Bir anda kendimi, büyük turnuvaya kayıt yaptırtmak için arenada sıra beklerken buldum. Bu çılgınca fikri nasıl kabul ettim hala anlamıyorum Rodok Krallığının büyük şovalyeleriyle karşılaşacak olmamın stresi üstüne bir de Sanders söylediklerini düşünüyordum. Soyluların lanet olası ziyafeti umrumda değildi kazanacağım itibarda ama ödül parası işimize yarayabilirdi birkaç ay önce Şehirdeki "Tüccar Locası" daha doğrusu tefecilerden aldığımız 2000 dinarlık borcun haftalık taksitini ödeyememiştik üzerine binecek olan faiz yetmiyormuş gibi ensemizde adamlarının nefesini hissediyor gibiydim üzerine düşündükçe bu turnuvanın kazananı olmamın bizim için ne kadar fazla önem arz ettiğini daha da iyi anladım bu da beni motive etmek yerine, omuzlarımdaki yükü daha da arttırıyordu. Kendime güvenmiyor değildim yıllarca savaş sanatlarıyla ilgili yol gösterenim olmadan kendi kendimi yetiştirdim. Kaybetmek bir seçenek değildi hissedebiliyordum bu turnuva hayatımda büyük bir rol oynayacaktı belki de bu sefil hayattan bir çıkış kapısıydı ben ve arkadaşlarım için.

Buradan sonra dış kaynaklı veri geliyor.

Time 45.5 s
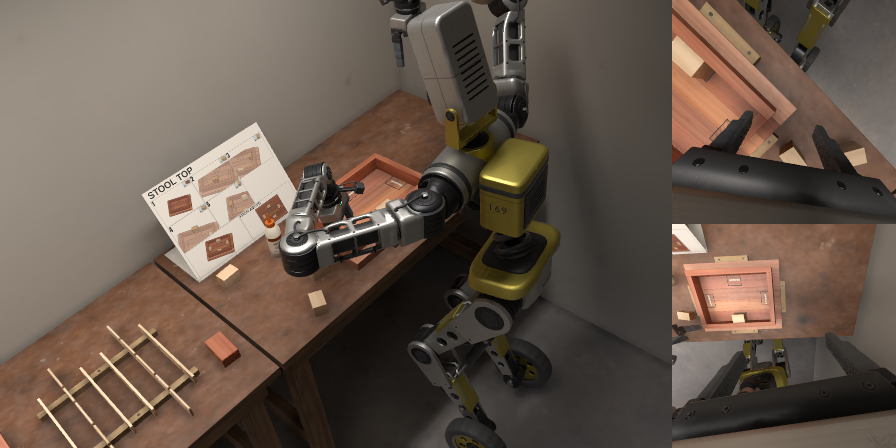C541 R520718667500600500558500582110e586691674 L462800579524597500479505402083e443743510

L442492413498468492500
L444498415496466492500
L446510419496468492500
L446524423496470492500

"Tellal: Duyduk Duymadık Demeyin kendinize güveniyorsanız bu gün düzenlenen turnuva listesine adınızı yazdırabilirsiniz! Turnuvanın birincisi belki de siz olabilirsiniz ve 1000 dinarlık ödülü alabilirsiniz her şeyden önemlisi Kaledeki ziyafete onur konuğu olarak katılabilirsiniz! Duyduk Duymadık Demeyin!"

"Turnuvacı Başı: Herkes tek sıraya geçsin bakalım, kaynak atanı görürsem turnuvaya adınızı yazdırmayı unutabilirsiniz!"

"Racham: Adım Racham turnuvaya yazılmak istiyorum."

"Turnuvacı Başı: İlk seferin mi?"

"Racham: Ne demek istiyorsun?"

"Turnuvacı Başı: Turnuvalar öncesi savaşçılar şehirlerdeki arenalarda antrenman yaparlar 30 yıldır bu işteyim seni ilk defa görüyorum."

"Racham: Arena sadece bunun gibi büyük şölenlerde açık olmuyor mu?"

"Turnuvacı Başı: Anlaşılan buraların yabancısısın arena her zaman açıktır genç adam hatta her gün dövüşler olur.

"Racham: Kılıç dövüşleri mi? Ödül falan oluyor mu?"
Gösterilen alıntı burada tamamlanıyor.